The Young lady Who Posed Huge Inquiries
Five-year-old Mahi dislike different youngsters. While messes with her age played together, snickering and talking, Mahi favored the calm. She found solace in sitting alone under a major tree, watching the manner in which the breeze made the branches influence. She enjoyed paying attention to the delicate mumbles of nature - the stirring leaves, the murmuring honey bees, the far off hoot of an owl.
She didn't talk a lot, not on the grounds that she didn't have anything to say, but since nobody appeared to comprehend the contemplations twirling inside her brain. Individuals were excessively clearly, excessively quick, as well... unique.

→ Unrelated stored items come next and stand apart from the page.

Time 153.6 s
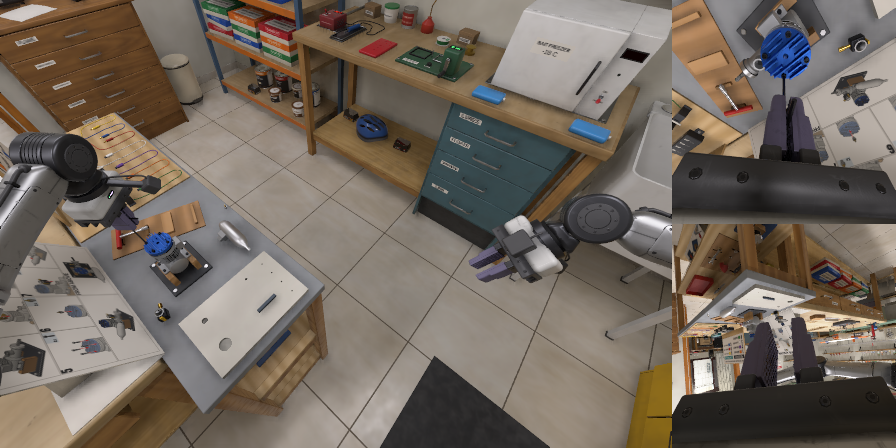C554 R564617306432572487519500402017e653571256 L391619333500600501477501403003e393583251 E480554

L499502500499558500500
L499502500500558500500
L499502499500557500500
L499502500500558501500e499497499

One night, as she watched the brilliant sun vanish behind the trees, she went to her mom.
"Who made the trees?" she asked delicately.
"They simply develop," her mom said with a delicate grin.
"Be that as it may, how? Also, why?" Aira murmured, more to herself than to her mom.
She frequently felt like a pariah, as though she didn't have a place with this world. The loud roads, the perpetual prattle - everything felt odd, as though she had some way or another arrived on some unacceptable planet. Was there a spot where she really had a place?
That evening, as she nestled into bed, she made a wish.
"I want to track down the responses," she murmured to the stars.
Furthermore, some place, in the calm hug of the universe, something tuned in.